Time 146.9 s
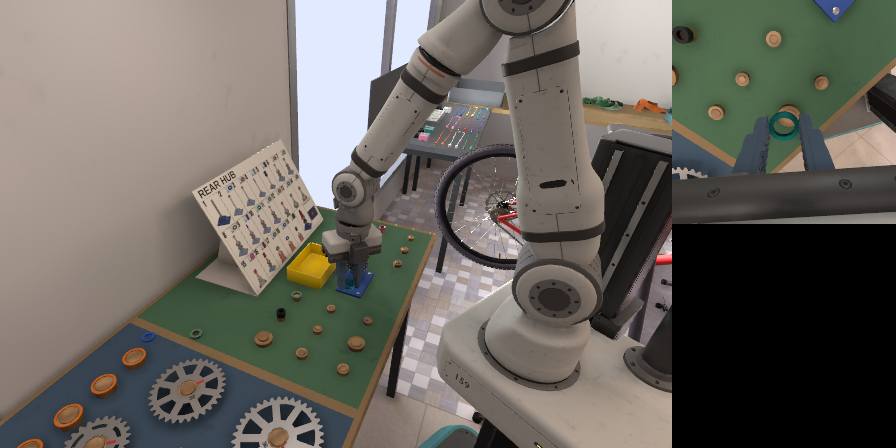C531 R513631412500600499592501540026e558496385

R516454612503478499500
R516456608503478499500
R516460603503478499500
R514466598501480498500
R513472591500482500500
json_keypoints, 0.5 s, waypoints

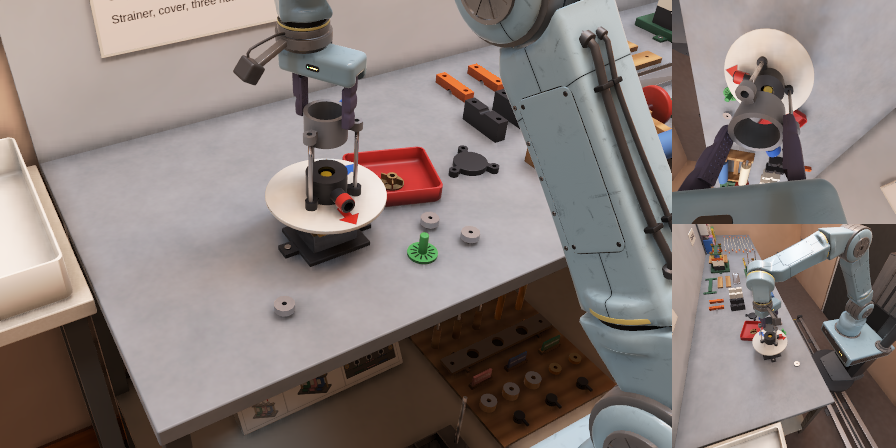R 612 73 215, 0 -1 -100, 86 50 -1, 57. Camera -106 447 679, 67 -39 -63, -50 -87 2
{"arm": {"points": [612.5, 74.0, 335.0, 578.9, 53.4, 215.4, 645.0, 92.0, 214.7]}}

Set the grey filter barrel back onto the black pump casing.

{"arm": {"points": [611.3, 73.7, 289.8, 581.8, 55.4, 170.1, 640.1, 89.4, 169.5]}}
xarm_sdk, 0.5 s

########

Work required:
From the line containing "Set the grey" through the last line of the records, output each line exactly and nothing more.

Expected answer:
Set the grey filter barrel back onto the black pump casing.

{"arm": {"points": [611.3, 73.7, 289.8, 581.8, 55.4, 170.1, 640.1, 89.4, 169.5]}}
xarm_sdk, 0.5 s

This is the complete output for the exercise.